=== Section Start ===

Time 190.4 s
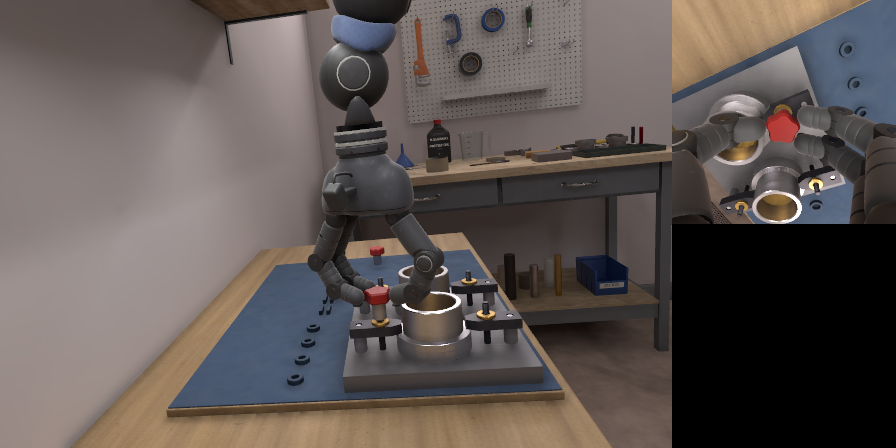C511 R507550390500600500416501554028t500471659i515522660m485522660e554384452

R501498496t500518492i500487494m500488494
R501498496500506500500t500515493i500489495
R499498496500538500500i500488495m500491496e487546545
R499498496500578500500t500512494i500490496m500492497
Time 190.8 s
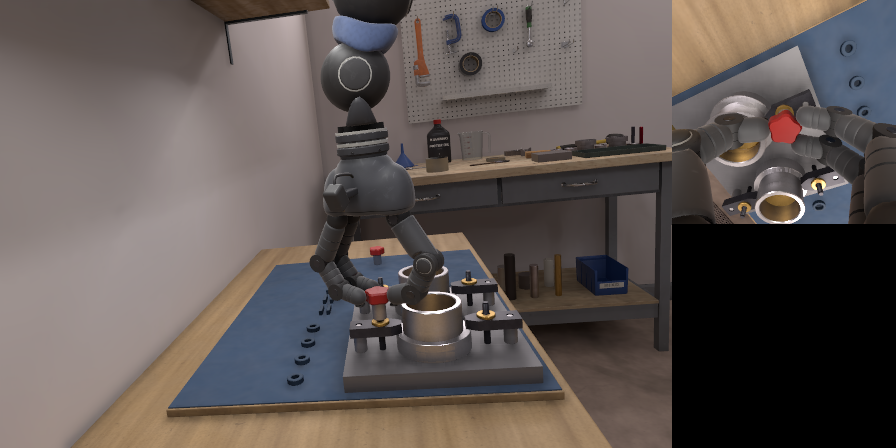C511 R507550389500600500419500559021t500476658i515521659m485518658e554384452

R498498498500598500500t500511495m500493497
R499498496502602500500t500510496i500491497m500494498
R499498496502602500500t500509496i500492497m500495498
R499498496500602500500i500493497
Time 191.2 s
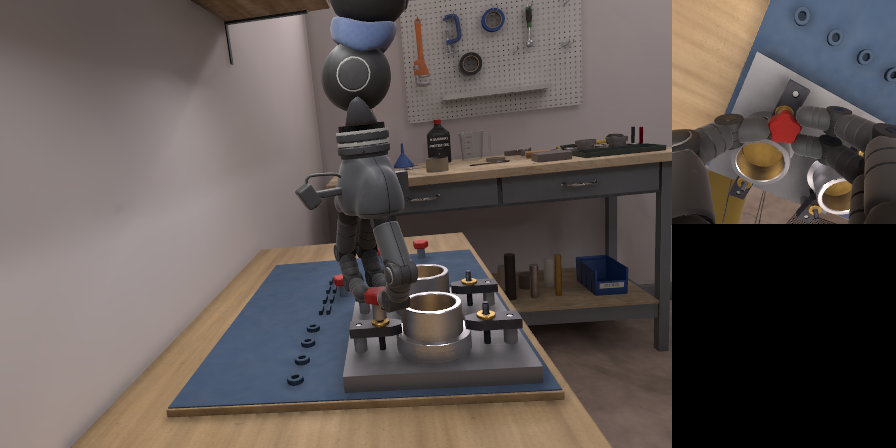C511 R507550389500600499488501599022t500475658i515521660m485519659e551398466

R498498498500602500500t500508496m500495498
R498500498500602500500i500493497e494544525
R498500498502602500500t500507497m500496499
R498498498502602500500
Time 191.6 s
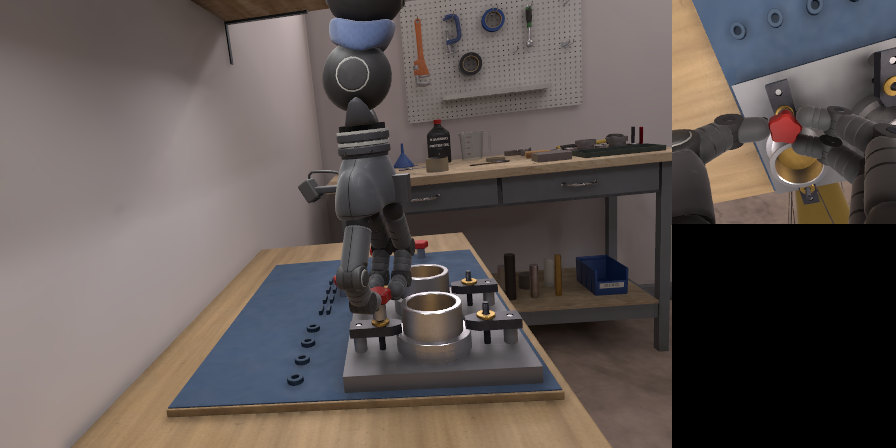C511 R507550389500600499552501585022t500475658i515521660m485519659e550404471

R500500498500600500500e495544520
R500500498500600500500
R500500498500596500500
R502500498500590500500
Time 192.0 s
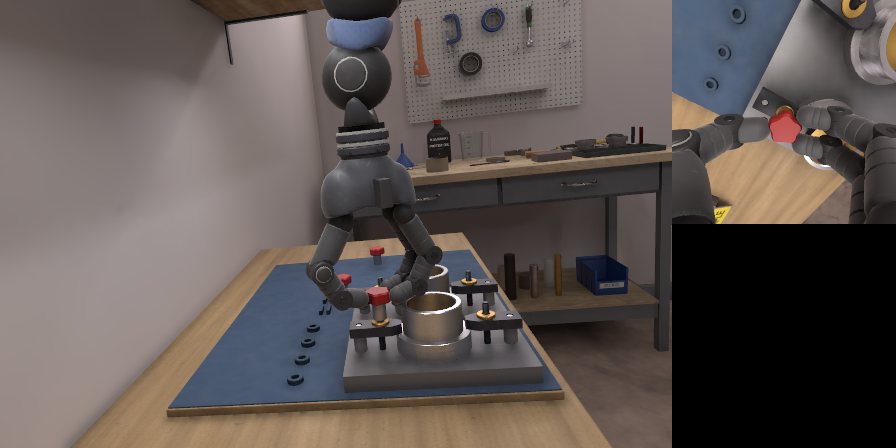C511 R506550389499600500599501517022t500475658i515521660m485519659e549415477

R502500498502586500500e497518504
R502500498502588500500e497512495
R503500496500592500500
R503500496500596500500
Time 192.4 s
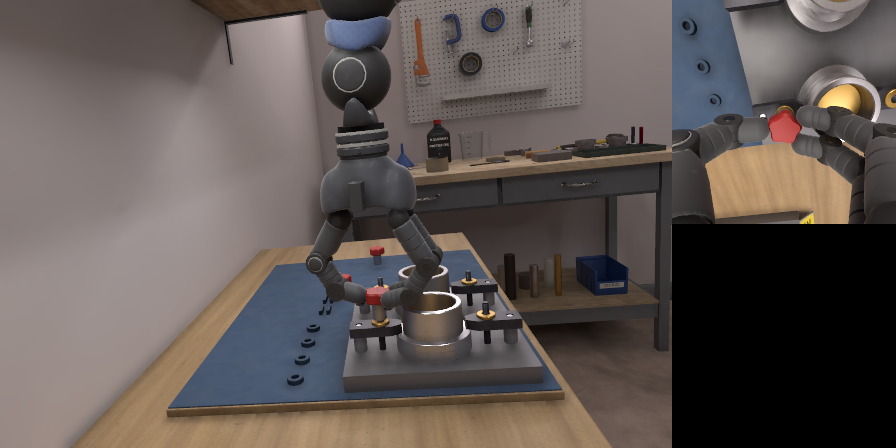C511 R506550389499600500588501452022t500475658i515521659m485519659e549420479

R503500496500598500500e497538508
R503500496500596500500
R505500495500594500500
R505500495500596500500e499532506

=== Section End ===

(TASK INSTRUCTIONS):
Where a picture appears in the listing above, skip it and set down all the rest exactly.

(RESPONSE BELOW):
Time 190.4 s
C511 R507550390500600500416501554028t500471659i515522660m485522660e554384452

R501498496t500518492i500487494m500488494
R501498496500506500500t500515493i500489495
R499498496500538500500i500488495m500491496e487546545
R499498496500578500500t500512494i500490496m500492497
Time 190.8 s
C511 R507550389500600500419500559021t500476658i515521659m485518658e554384452

R498498498500598500500t500511495m500493497
R499498496502602500500t500510496i500491497m500494498
R499498496502602500500t500509496i500492497m500495498
R499498496500602500500i500493497
Time 191.2 s
C511 R507550389500600499488501599022t500475658i515521660m485519659e551398466

R498498498500602500500t500508496m500495498
R498500498500602500500i500493497e494544525
R498500498502602500500t500507497m500496499
R498498498502602500500
Time 191.6 s
C511 R507550389500600499552501585022t500475658i515521660m485519659e550404471

R500500498500600500500e495544520
R500500498500600500500
R500500498500596500500
R502500498500590500500
Time 192.0 s
C511 R506550389499600500599501517022t500475658i515521660m485519659e549415477

R502500498502586500500e497518504
R502500498502588500500e497512495
R503500496500592500500
R503500496500596500500
Time 192.4 s
C511 R506550389499600500588501452022t500475658i515521659m485519659e549420479

R503500496500598500500e497538508
R503500496500596500500
R505500495500594500500
R505500495500596500500e499532506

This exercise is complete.